One of the things you learn as a film critic is to always hedge your bets. Which is why, six years ago this month, I called ‘Casino Royale’ “possibly the best Bond movie ever!” Thank goodness for the word “possibly.”
In the 50 years since James Bond first hit the big screen in “Dr. No” there have been 22 official films in the series, each one contributing SOMETHING to the legendary life of 007. This week, film #23 takes a little bit of everything that makes the Bond series great and rolls it up into a perfect holiday package called “Skyfall.”
A member of a terrorist organization has stolen a hard drive from a secured lap top. The hard drive contains the true names of every undercover NATO agent in the world and their release. Tracked down by MI6 agent James Bond, the baddie runs, soon finding himself in a motorcycle chase. Across the tile roofs of the city. As the chase continues on top of a high speed train, Bond’s partner in espionage, Eve (Naomie Harris) takes aim at the two on top of the train through the scope of her rifle. Afraid to shoot for fear of hitting Bond she is snapped back to reality by the stern voice of M (Dench) in her earpiece, commanding her to “take the shot!” Cue the opening credits.

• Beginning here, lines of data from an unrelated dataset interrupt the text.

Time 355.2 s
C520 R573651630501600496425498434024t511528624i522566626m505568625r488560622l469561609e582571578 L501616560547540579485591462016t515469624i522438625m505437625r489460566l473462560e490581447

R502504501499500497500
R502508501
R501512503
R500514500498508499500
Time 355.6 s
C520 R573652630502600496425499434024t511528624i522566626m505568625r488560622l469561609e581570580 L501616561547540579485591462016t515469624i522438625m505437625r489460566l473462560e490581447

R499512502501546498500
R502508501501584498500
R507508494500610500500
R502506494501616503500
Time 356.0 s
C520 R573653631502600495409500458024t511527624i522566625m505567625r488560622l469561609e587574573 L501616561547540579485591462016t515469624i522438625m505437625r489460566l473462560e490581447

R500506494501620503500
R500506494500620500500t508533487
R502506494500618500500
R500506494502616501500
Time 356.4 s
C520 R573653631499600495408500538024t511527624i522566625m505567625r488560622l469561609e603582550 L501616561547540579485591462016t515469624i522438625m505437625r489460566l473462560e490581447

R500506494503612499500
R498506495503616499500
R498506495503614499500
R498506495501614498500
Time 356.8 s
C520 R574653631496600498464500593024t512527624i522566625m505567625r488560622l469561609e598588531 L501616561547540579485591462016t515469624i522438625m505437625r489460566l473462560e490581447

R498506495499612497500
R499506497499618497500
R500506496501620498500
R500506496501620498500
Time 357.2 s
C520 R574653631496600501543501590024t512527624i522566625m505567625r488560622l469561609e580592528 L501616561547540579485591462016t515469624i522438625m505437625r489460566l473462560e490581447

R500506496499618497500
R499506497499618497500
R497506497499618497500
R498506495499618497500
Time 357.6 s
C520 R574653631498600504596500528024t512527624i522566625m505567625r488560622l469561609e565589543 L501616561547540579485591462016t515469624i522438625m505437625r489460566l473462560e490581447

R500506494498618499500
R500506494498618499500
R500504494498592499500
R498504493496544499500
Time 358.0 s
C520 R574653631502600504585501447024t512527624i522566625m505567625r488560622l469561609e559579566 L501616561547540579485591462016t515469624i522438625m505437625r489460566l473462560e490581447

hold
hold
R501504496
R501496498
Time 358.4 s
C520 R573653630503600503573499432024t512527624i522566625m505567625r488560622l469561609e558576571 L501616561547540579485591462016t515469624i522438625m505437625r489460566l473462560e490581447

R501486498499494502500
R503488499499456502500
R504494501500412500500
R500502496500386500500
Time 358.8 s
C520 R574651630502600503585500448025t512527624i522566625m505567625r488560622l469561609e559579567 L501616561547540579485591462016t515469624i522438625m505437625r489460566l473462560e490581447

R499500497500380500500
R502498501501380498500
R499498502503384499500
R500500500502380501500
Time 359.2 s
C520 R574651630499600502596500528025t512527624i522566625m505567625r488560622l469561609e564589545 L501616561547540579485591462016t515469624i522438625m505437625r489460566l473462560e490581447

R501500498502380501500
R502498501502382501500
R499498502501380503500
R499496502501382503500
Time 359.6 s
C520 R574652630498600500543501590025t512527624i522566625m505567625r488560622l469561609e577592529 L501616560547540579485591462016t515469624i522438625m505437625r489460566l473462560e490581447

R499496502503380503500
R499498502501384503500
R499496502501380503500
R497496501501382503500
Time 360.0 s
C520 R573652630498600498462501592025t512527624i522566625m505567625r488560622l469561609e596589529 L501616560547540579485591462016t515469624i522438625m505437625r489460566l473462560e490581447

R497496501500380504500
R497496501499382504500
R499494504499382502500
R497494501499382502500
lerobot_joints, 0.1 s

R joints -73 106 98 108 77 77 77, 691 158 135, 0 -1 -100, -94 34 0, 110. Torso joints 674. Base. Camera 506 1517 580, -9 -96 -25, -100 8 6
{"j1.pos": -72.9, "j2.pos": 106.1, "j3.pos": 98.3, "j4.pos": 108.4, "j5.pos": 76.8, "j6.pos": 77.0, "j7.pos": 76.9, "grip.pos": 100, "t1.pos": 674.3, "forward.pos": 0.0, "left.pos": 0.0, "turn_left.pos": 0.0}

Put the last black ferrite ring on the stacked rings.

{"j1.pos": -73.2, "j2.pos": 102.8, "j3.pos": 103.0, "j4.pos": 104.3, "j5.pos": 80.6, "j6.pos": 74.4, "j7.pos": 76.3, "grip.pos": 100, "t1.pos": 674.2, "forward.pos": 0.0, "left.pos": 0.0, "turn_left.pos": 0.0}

After the step back that was 2008’s “Quantum of Solace” (though in defense of the film it should be noted that, due to the writer’s strike, a completed script was never delivered), Bond and all the members of Her Majesty’s Secret Service return in a film that skillfully balances the old school workings of past 007 adventures with the futuristic world of 21st century cyber terrorism. From the title song, performed in the style of the great Shirley Bassey by this generations great songstress, Adele, to the reintroduction of Q to a ride in the classic Aston Martin DB5 from “Goldfinger,” there is plenty in “Skyfall” to take fans down memory lane. The great reminders of the present day begin with Daniel Craig. In my review of “Casino Royale” I noted that his performance was exactly the way I imagined when I read the original Ian Flemming novels. While Sean Connery will always be the first (and the best) Bond, in the span of three films Craig has made the character his own. I would not want to be the actor to assume the role from him 15 years from now (Craig just turned 44 – Roger Moore was 57 when he did his last Bond film, “A View to a Kill”). Also strong are two Oscar winners – Dench as 007’s boss, M, and Bardem as Silva, a former MI6 agent seeking revenge on M for what he feels was her betrayal. With a head of bleached blonde hair Bardem seems to be channeling Raul Julia from “The Adams Family.” But in a really creepy way that makes him one of the most memorable villains in the series history.
Action-wise the film is among the best of the year. While director Mendes is best known for intense and personal dramas (“Revolutionary Road,” “American Beauty” for which he won the Best Director Oscar) he has also shown some flair for action and pacing in the past, most notably with “Road To Perdition,” the film that really introduced Craig to American audiences. As Bond makes his way across the globe the action follows, including a fierce hand to hand battle high above Shanghai, illuminated only by the constant neon glow of the skyscraper lights, a scene that is one of the highlights captured by cinematographer Roger Deakins, a long time collaborator with the Coen Brothers.